Неожиданно авантюристка выдала ещё один вариант своего происхождения, не настаивая, однако, на его истинности: «Приказано мне было от моих друзей, в Азии находящихся, чтобы я сказывалась черкескою, происходящею от древней фамилии Гаметов, владетельных князей, которые царствовали прежде взятия Астрахани Иваном Васильевичем в 1559 году». Она вновь предложила свои услуги российскому правительству: «…ибо я могла бы сделать много добра в такой земле, где народ можно ещё назвать диким и непросвещённым». Свою культурную миссию «принцесса» видела в основании на территории России французских и немецких колоний, обещая, что персидские покровители снабдят её «потребными на то суммами».

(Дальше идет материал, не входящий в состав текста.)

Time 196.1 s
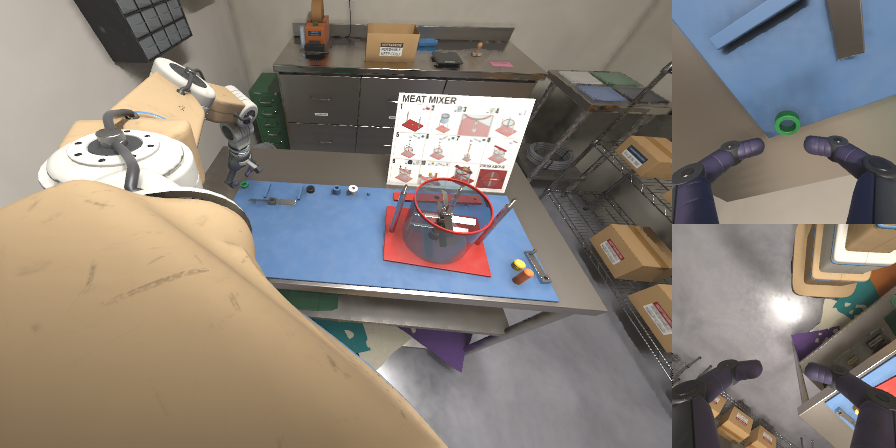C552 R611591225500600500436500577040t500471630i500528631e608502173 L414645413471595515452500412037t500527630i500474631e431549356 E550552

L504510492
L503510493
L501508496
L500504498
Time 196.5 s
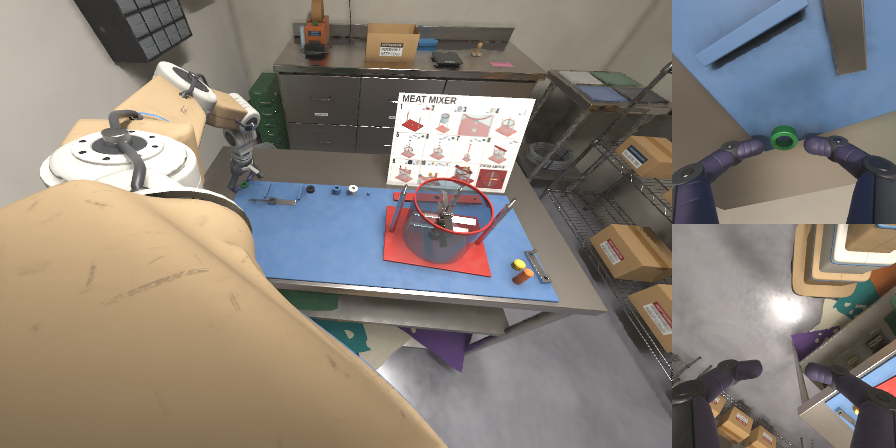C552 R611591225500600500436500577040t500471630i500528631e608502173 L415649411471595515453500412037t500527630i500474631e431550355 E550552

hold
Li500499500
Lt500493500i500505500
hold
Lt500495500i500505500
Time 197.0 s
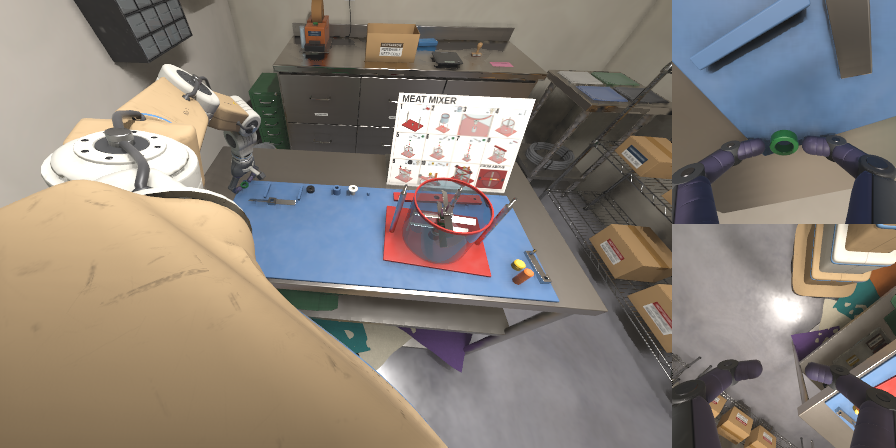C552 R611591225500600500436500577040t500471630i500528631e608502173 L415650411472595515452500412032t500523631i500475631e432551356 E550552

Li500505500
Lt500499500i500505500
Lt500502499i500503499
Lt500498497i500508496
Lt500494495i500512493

Выразив сожаление, что «имела нещастие прогневать её императорское величество», и заметив между делом, что не знает, чем именно вызвала высочайший гнев, узница завершала своё обращение вполне «по-королевски»: «Поверьте мне, кончим дело дружелюбно, и вы наверное найдёте во мне человека, который употребит остатки жизни своей для изъявления вам благодарности. Мне нет нужды в законах, ибо я ничего не имею в России, меня не знают, и я никого не знаю, следовательно, по сим самым причинам не могу я ничего делать противного вашим законам». Каково было императрице-законодательнице прочесть беспримерно дерзкое «мне нет нужды в законах»? А предложение «дружелюбно» разойтись — точно двум слегка не поладившим особам… В конце концов, призывала она российского фельдмаршала и его повелительницу, «кто бы я ни была, кем бы я быть могла, но надлежит вам быть человеколюбивым».

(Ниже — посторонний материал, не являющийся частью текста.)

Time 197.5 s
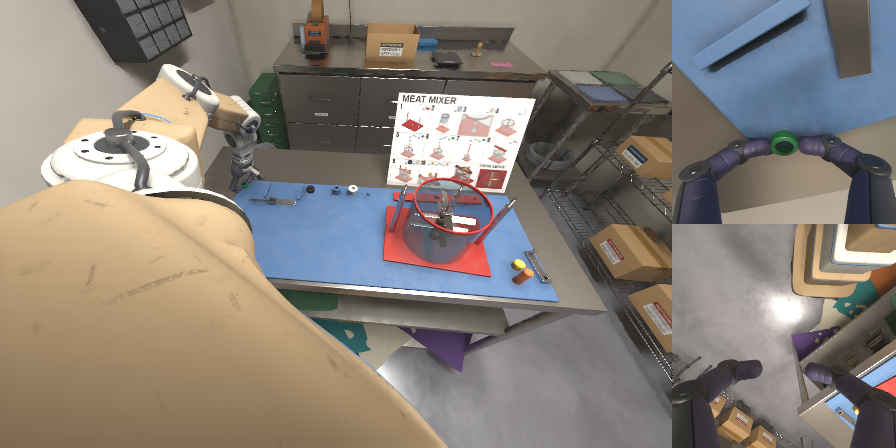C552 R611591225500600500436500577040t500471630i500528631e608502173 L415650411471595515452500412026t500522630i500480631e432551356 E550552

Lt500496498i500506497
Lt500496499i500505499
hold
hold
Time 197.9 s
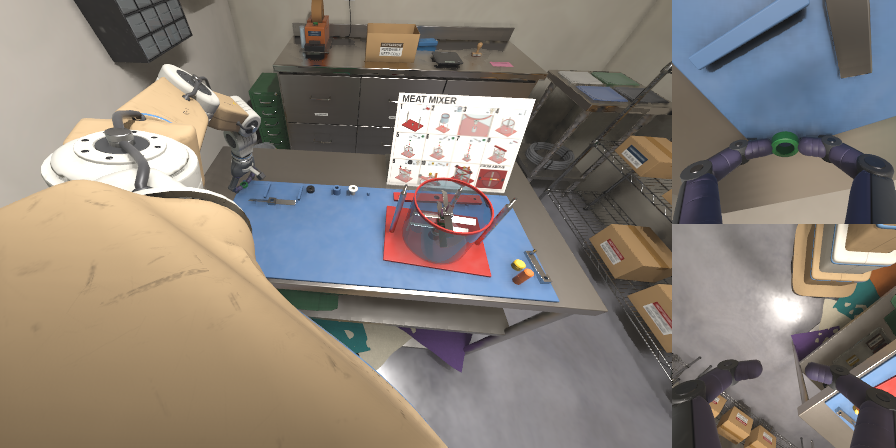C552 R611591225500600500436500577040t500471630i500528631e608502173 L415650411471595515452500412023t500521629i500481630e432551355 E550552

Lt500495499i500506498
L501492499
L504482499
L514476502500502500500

«Слёзы мои препятствуют продолжать далее», — пыталась узница разжалобить князя, но всё же нашла в себе силы, чтобы перечислить имена людей, якобы оставшихся в её детских воспоминаниях: «Вот список лиц, которых, сколько помню, я видела в моём детстве. Когда мне было шесть лет, меня послали в Лион, мы проехали через страну, которую г. Поэн имел в своём управлении; мы отправились в Лион, где я осталась от пяти до шести месяцев, за мной приехали и снова отвезли в Киль. Г. Шмидт давал мне уроки в математике, других учителей нет нужды называть, только он знал домашние секреты. Г. барон Штерн с своей женой и сестрой; г. Шуман, купец в Данциге, который платил за моё содержание в Киле, вот лица, к которым надобно обратиться, я не знаю ничего вернее этого» {215}.
Казалось бы, наконец-то забрезжил свет в конце тоннеля: названы конкретные люди, жившие не в Персии, а в Европе и знающие тайну происхождения самозванки, надо просто найти их и расспросить. Но где же теперь в Германии сыскать якобы знавшего семейные тайны учителя с распространённой фамилией Шмидт? Столь же трудно было определить местопребывание никому не известного барона с его родственницами. Купец же, скорее всего, был лишь комиссионером, через которого переводились деньги; возможно, их отправителя он даже не знал, а если бы и знал, то не был обязан никому называть его имя.